In her novel Future Home of the Living God, Louise Erdrich grasps and explains some rather important parts of the apocalypse: Humans known not the scale, and indeed prefer to not know (even with all their clamoring to just know), the scale of the end of life as we know it. The format of the novel as the main character’s journal gives the reader the fog an individual would have—unlike many others that offer flashbacks or other points of view that provide the reader with knowledge that the characters could not possibly know. When a global scale crisis arises, the people immediately become small-minded: looking out for themselves, their families, and little else. Those with power seize control of the military, communication, production, and reproduction. Their agenda is thinly veiled with euphemisms that imply comfort and protection, but masks the abuse of women. The abusers are themselves against what they do but have no choice themselves. No one is winning in this situation, even those that pretend to be in charge. It’s the end of the world, and no one wants to notice.
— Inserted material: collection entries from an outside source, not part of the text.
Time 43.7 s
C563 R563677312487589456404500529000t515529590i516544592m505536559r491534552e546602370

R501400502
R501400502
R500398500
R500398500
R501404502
The focus of the book, however, is an individual’s journey in hiding from those in power, being captured, escaping, being captured again, and ultimately [spoiler alert] not getting away or what she wants. “Finally!” I said to my husband after I finished reading this, “A dystopic novel that doesn’t have a happy ending!” In most stories, there’s some morally gray “happy” ending that gets the main character(s) what they want but with some sort of sacrifice. Here we have a main character that loses everything, and remains that way at the end, with no hope in sight. This is what a reader needs in order to truly understand what the end of the world would be like. No one wins.
Several times within her journal, Cedar (the main character) writes about her future child’s growth, musing over the large numbers and small scale of each bit of growth. She admits that it all seems meaningless, but somehow important at the same time. Just like the end of the world—just like any other hyper-object—it’s too large or to small to comprehend, so she focuses on things that are her size. Her relationships with her moms, her dads, her sister, her grandmother, her “angel”, and the other pregnant women she meets along the way are what drives her. The crisis is endured by all, and so is not a concern that is discussed. It is there, all are aware of it, but every faction moves on their own for their own means. There’s no one group trying to save all of humanity, even those that they they are doing so are trying to create their own world.